Disputei as últimas três edições do Master 50 Anos em Cachoeira do Sul, organizado pela Associação Cachoeirense de Futebol Varzeano. Fui artilheiro das três competições e ergui a taça de campeão em duas ocasiões. Na época, eu residia em Chapecó, e aos sábados percorria 450 km (somou aí? São 900 km, ida e volta) para ir aos jogos. Saía de casa às 8h, chegava em Cachoeira ao meio-dia e meio, entrava em campo às 15h e, após a partida, retornava para Chapecó. Ao tomar conhecimento do meu “sacrifício”, um jornalista esportivo me perguntou qual era a minha motivação para enfrentar a longa jornada “só para jogar uma partida de futebol”, e eu respondi: “Eu sei que daqui a alguns anos estarei só na torcida”. E esse ano, mesmo morando bem mais distante, em Itajaí (SC), a 750 km (somou aí?
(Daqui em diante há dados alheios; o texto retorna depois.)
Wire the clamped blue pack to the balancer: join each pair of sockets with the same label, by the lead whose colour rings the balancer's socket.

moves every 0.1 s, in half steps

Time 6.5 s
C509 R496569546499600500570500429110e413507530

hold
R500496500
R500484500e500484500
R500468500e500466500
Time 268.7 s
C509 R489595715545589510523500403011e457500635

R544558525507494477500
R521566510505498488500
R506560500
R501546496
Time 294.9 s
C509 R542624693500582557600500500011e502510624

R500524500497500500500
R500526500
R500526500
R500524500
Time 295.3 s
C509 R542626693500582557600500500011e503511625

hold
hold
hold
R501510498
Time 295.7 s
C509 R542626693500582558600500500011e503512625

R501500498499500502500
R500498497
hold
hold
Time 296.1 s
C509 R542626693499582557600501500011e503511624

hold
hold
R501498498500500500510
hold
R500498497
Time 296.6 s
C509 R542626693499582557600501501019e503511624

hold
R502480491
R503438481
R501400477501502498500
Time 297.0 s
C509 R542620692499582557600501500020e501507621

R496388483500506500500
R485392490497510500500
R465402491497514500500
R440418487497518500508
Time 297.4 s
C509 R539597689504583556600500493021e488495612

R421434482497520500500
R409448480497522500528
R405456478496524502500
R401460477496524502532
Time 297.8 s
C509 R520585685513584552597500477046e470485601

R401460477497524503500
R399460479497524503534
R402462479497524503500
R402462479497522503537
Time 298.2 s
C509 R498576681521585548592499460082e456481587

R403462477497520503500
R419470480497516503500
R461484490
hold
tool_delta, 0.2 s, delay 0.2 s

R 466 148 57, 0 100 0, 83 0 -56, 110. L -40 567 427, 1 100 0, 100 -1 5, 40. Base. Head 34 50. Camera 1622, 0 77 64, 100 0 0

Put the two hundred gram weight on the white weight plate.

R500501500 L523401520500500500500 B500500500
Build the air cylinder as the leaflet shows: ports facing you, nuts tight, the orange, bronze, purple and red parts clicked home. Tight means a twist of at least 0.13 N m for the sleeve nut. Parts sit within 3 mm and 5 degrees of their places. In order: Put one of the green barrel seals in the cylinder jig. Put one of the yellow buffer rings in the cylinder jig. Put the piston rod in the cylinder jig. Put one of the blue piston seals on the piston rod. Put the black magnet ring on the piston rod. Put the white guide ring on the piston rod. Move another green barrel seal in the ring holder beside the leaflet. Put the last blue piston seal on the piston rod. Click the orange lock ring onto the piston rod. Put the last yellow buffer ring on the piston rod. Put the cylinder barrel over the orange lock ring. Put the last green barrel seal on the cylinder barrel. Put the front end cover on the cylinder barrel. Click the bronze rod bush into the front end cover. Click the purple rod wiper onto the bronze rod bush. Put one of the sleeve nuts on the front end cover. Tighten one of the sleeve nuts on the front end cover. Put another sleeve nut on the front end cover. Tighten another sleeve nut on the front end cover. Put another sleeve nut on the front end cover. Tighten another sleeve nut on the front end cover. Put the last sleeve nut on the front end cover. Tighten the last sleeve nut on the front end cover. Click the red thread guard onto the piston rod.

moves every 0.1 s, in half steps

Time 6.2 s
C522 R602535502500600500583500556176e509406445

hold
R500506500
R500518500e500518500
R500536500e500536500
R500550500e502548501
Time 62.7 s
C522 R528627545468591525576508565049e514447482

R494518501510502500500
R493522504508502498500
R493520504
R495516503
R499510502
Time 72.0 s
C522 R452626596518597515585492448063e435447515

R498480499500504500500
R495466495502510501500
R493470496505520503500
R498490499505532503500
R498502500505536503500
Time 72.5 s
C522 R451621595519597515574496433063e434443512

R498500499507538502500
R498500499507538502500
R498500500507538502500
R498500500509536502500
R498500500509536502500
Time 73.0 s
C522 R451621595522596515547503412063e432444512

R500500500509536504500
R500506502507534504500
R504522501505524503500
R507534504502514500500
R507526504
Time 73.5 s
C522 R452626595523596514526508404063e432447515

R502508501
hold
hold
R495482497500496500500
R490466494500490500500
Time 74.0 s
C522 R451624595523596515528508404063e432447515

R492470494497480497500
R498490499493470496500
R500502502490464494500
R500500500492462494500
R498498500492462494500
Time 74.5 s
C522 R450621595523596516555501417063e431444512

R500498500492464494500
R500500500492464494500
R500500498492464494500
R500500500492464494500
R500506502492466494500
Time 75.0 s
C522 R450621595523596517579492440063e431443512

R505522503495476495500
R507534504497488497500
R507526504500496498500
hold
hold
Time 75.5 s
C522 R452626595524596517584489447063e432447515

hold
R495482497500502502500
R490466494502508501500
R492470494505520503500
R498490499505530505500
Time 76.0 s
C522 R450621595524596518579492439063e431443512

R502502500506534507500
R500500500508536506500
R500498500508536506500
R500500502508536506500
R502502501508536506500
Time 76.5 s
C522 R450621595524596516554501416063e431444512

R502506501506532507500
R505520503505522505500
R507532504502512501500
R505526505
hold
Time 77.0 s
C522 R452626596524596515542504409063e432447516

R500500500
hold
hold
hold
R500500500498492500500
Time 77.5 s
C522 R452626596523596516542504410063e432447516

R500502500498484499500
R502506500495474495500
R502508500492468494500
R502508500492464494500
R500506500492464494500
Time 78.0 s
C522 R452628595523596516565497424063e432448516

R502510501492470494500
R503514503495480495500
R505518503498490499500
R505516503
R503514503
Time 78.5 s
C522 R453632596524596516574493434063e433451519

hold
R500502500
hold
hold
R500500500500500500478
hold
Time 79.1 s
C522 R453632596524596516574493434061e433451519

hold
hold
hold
São 1500 km, ida e volta), meu entusiasmo continua nas alturas para a disputa do torneio.Sou adepto da ideia de que nunca se é velho demais para sonhar. Por outro lado, sei que há sonhos que não se pode realizar depois de velho. E jogar futebol é um deles. Por isso, devido a já estar sendo assombrado pelo fantasma da perda de massa muscular, a cada jogo procuro fazer uso do principal trunfo de um futebolista veterano: a qualidade técnica. Dessa maneira, tento driblar o envelhecimento, plenamente consciente de que um dia chegarei aos 60 e terei deixado pela longa estrada da vida, segundo estudos, 25% da musculatura. E, quando sentir que não dá mais, mesmo contra a vontade, me verei obrigado a “pendurar as chuteiras”… para sempre.Enquanto o fim da corrida não chega, procuro estar atento ao alerta: “Onde estiver o seu tesouro, aí também estará o seu coração”. A mais pura verdade, pois, ao meu ver, o funcionário que trabalha num emprego que não gosta só por causa do salário no fim do mês, os pais que têm a sensação de que não estão acompanhando o crescimento do filho, o filho adulto que não percebe que faz um tempão desde a última vez que ligou para seus pais, todos estão colocando o coração no tesouro errado. Entendeu porque eu, que já passei de meio século (tenho 53), estou entusiasmado com a possibilidade de pegar à estrada para fazer o que gosto: jogar o melhor campeonato de futebol varzeano do Brasil, apesar de Cachoeira parecer distante demais? Quero proteger o tesouro certo.